3. Анемический. Угнетение костномозгового кроветворения сопровождается развитием анемии . У пациентов отмечаются бледность кожных покровов и слизистых оболочек, тахикардия , слабость, головокружение .
4. Геморрагический. К развитию этого синдрома приводят тромбозы капиллярных сосудов и тромбоцитопения. На коже появляются множественные петехии и экхимозы. Даже незначительный ушиб сопровождается возникновением обширной подкожной гематомы. Наблюдаются частые носовые, десневые, маточные и желудочно-кишечные кровотечения, кровоизлияния в сетчатку .
5. Инфекционный. При лимфобластном лейкозе не происходит полноценной дифференцировки лимфоцитов, в связи с чем они не способны выполнять свои функции, что приводит к значительному снижению иммунитета. Из-за этого пациенты становятся подверженными вирусным, бактериальным и грибковым инфекциям, которые к тому же принимают тяжелое течение и могут приводить к сепсису , инфекционно-токсическому шоку .

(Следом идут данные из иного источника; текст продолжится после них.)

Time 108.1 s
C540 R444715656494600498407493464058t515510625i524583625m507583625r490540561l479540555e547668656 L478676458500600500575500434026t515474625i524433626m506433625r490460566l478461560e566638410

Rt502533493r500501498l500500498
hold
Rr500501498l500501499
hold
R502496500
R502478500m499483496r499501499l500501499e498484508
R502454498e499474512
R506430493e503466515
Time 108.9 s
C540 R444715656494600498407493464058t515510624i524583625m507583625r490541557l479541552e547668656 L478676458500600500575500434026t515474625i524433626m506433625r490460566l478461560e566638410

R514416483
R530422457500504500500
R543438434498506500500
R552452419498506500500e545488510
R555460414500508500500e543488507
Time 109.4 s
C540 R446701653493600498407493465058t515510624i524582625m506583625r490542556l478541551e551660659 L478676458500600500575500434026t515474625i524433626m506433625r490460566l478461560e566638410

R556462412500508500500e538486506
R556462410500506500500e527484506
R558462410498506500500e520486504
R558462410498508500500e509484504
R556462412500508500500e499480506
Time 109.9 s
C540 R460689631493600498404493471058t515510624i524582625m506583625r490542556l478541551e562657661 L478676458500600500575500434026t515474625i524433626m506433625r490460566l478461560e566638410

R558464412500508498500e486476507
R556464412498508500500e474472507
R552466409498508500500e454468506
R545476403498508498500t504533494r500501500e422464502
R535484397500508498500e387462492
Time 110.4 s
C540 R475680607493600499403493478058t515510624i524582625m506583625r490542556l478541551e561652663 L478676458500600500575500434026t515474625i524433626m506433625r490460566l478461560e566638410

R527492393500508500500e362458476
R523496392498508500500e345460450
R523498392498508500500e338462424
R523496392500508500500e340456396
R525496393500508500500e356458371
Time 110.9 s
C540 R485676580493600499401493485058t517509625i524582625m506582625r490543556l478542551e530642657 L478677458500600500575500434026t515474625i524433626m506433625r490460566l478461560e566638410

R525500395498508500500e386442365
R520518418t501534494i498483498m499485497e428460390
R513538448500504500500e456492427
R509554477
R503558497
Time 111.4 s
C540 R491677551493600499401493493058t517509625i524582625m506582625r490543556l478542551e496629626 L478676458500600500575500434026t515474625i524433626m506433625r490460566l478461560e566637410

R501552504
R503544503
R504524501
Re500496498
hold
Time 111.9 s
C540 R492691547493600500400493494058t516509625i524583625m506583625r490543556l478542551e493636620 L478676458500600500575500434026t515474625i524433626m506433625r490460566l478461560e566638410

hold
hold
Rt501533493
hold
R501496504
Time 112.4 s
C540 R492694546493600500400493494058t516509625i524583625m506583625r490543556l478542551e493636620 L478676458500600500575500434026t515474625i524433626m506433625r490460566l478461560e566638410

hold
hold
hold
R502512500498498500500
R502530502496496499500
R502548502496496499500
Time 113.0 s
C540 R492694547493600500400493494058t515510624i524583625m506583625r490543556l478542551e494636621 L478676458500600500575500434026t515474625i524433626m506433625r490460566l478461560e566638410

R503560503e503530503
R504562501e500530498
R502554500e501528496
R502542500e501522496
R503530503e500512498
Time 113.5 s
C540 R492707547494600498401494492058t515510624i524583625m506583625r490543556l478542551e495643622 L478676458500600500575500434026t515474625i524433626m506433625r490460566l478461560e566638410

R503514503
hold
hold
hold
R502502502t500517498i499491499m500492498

Генетические аномалии, способствующие развитию лимфобластного лейкоза, возникают на этапе внутриутробного формирования плода.

Диагностика

Диагностика острого лимфобластного лейкоза осуществляется на основании симптомов заболевания, результатов миелограммы и анализа периферической крови. В общем анализе крови при лимфобластном лейкозе выявляют:

• снижение концентрации гемоглобина (анемия);
• снижение количества тромбоцитов (тромбоцитопения);
• повышенное содержание лейкоцитов (лейкоцитоз), реже наблюдается снижение количества лейкоцитов (лейкопения);
• повышение СОЭ ;
• содержание лимфобластов составляет 15–20% от общего числа лейкоцитов;
• снижение количества нейтрофилов (нейтропения).

В миелограмме определяется выраженное угнетение нейтрофильного, эритроидного и тромбоцитарного ростков, преобладание бластных клеток.